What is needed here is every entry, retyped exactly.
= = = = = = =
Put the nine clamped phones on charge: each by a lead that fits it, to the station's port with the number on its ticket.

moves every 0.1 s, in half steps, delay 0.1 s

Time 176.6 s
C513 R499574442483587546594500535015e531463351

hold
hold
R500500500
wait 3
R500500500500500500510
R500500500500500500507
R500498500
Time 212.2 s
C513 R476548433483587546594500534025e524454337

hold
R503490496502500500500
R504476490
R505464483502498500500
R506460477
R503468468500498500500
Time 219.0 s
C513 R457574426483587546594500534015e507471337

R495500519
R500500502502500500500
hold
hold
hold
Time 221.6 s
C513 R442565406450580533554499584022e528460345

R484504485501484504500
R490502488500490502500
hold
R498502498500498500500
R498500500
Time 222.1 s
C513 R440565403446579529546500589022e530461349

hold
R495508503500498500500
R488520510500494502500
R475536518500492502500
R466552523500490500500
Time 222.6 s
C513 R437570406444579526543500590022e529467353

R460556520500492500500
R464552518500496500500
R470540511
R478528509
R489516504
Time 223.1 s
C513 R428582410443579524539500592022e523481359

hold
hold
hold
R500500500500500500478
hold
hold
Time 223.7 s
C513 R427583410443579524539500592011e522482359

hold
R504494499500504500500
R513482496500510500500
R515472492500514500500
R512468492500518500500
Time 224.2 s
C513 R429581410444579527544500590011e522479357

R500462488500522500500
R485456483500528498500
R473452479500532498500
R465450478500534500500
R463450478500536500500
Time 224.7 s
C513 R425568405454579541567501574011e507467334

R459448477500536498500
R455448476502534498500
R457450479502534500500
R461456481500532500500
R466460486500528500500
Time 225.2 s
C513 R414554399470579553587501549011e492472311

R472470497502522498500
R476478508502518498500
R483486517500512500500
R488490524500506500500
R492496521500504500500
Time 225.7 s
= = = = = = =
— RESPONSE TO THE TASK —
Put the nine clamped phones on charge: each by a lead that fits it, to the station's port with the number on its ticket.

moves every 0.1 s, in half steps, delay 0.1 s

Time 176.6 s
C513 R499574442483587546594500535015e531463351

hold
hold
R500500500
wait 3
R500500500500500500510
R500500500500500500507
R500498500
Time 212.2 s
C513 R476548433483587546594500534025e524454337

hold
R503490496502500500500
R504476490
R505464483502498500500
R506460477
R503468468500498500500
Time 219.0 s
C513 R457574426483587546594500534015e507471337

R495500519
R500500502502500500500
hold
hold
hold
Time 221.6 s
C513 R442565406450580533554499584022e528460345

R484504485501484504500
R490502488500490502500
hold
R498502498500498500500
R498500500
Time 222.1 s
C513 R440565403446579529546500589022e530461349

hold
R495508503500498500500
R488520510500494502500
R475536518500492502500
R466552523500490500500
Time 222.6 s
C513 R437570406444579526543500590022e529467353

R460556520500492500500
R464552518500496500500
R470540511
R478528509
R489516504
Time 223.1 s
C513 R428582410443579524539500592022e523481359

hold
hold
hold
R500500500500500500478
hold
hold
Time 223.7 s
C513 R427583410443579524539500592011e522482359

hold
R504494499500504500500
R513482496500510500500
R515472492500514500500
R512468492500518500500
Time 224.2 s
C513 R429581410444579527544500590011e522479357

R500462488500522500500
R485456483500528498500
R473452479500532498500
R465450478500534500500
R463450478500536500500
Time 224.7 s
C513 R425568405454579541567501574011e507467334

R459448477500536498500
R455448476502534498500
R457450479502534500500
R461456481500532500500
R466460486500528500500
Time 225.2 s
C513 R414554399470579553587501549011e492472311

R472470497502522498500
R476478508502518498500
R483486517500512500500
R488490524500506500500
R492496521500504500500
Time 225.7 s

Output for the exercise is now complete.